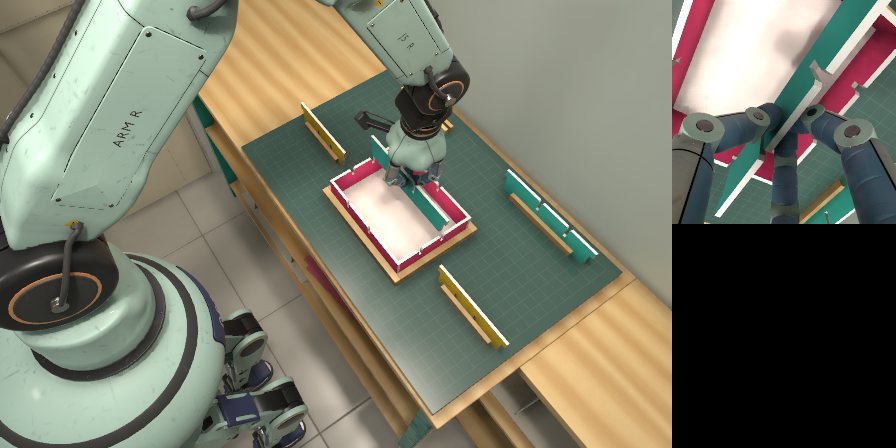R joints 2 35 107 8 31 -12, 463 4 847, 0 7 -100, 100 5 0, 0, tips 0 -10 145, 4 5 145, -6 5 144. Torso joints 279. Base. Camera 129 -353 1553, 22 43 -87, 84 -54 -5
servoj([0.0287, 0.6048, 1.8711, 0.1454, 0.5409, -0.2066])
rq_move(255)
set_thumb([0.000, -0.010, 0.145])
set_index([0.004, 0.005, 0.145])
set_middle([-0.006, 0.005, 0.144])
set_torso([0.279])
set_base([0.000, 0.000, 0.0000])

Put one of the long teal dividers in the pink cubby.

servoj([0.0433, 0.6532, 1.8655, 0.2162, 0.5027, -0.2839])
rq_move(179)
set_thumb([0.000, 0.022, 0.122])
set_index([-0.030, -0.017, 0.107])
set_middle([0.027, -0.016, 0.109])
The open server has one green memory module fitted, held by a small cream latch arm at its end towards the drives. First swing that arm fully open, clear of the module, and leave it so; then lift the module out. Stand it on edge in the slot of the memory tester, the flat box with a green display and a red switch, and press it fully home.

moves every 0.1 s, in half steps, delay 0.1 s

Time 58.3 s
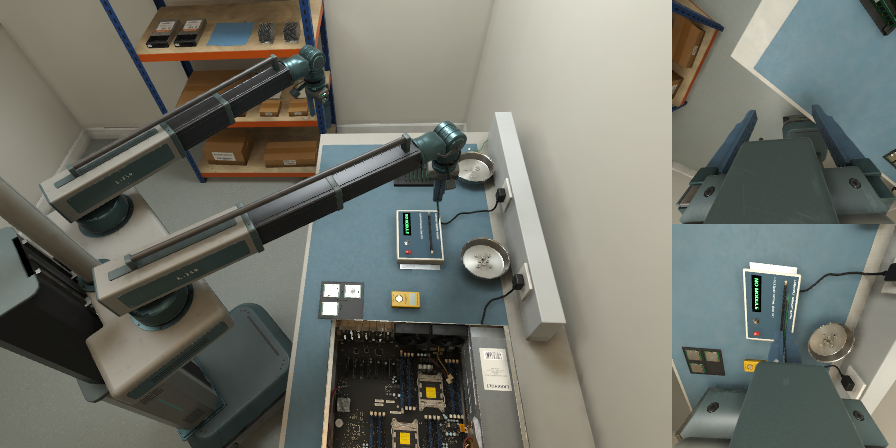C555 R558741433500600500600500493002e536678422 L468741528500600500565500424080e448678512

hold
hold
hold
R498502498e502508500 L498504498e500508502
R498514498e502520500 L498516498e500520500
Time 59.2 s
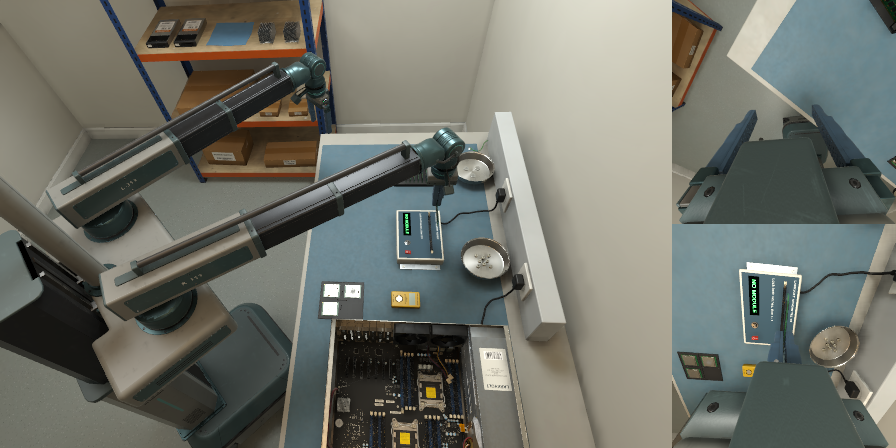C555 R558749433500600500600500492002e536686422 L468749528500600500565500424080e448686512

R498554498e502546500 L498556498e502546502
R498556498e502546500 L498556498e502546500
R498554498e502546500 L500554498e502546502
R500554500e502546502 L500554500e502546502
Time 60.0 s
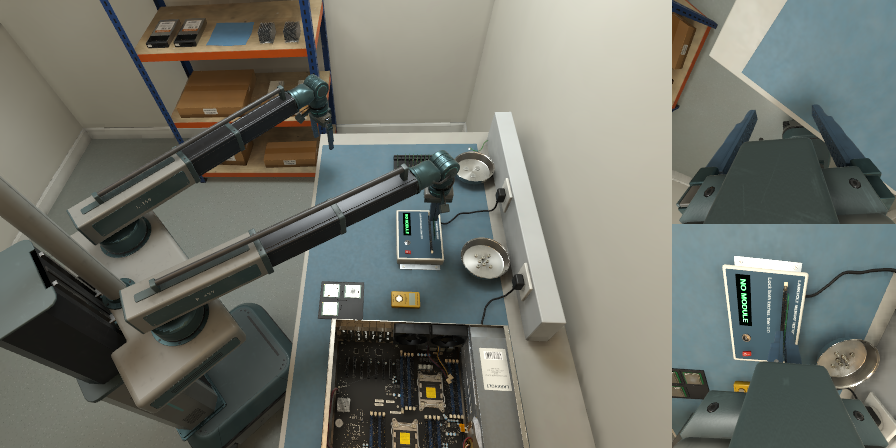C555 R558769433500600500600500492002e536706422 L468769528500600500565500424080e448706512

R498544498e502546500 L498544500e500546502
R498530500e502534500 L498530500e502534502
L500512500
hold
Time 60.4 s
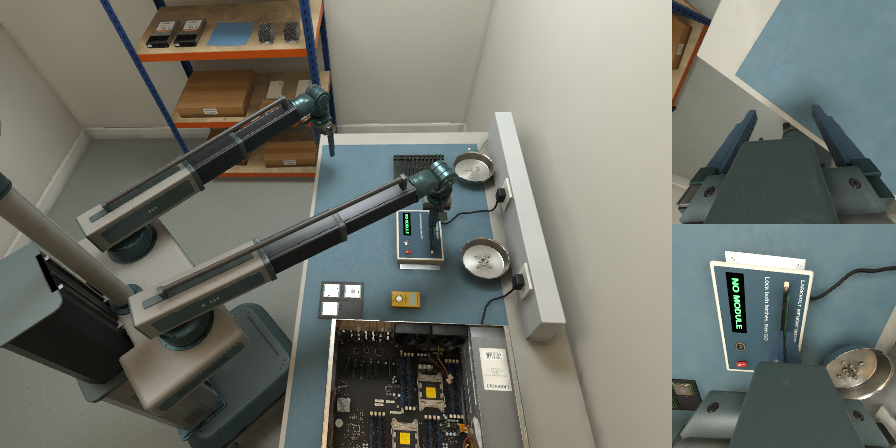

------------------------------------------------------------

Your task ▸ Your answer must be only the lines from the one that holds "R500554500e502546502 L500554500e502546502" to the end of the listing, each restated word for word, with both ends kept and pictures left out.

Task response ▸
R500554500e502546502 L500554500e502546502
Time 60.0 s
C555 R558769433500600500600500492002e536706422 L468769528500600500565500424080e448706512

R498544498e502546500 L498544500e500546502
R498530500e502534500 L498530500e502534502
L500512500
hold
Time 60.4 s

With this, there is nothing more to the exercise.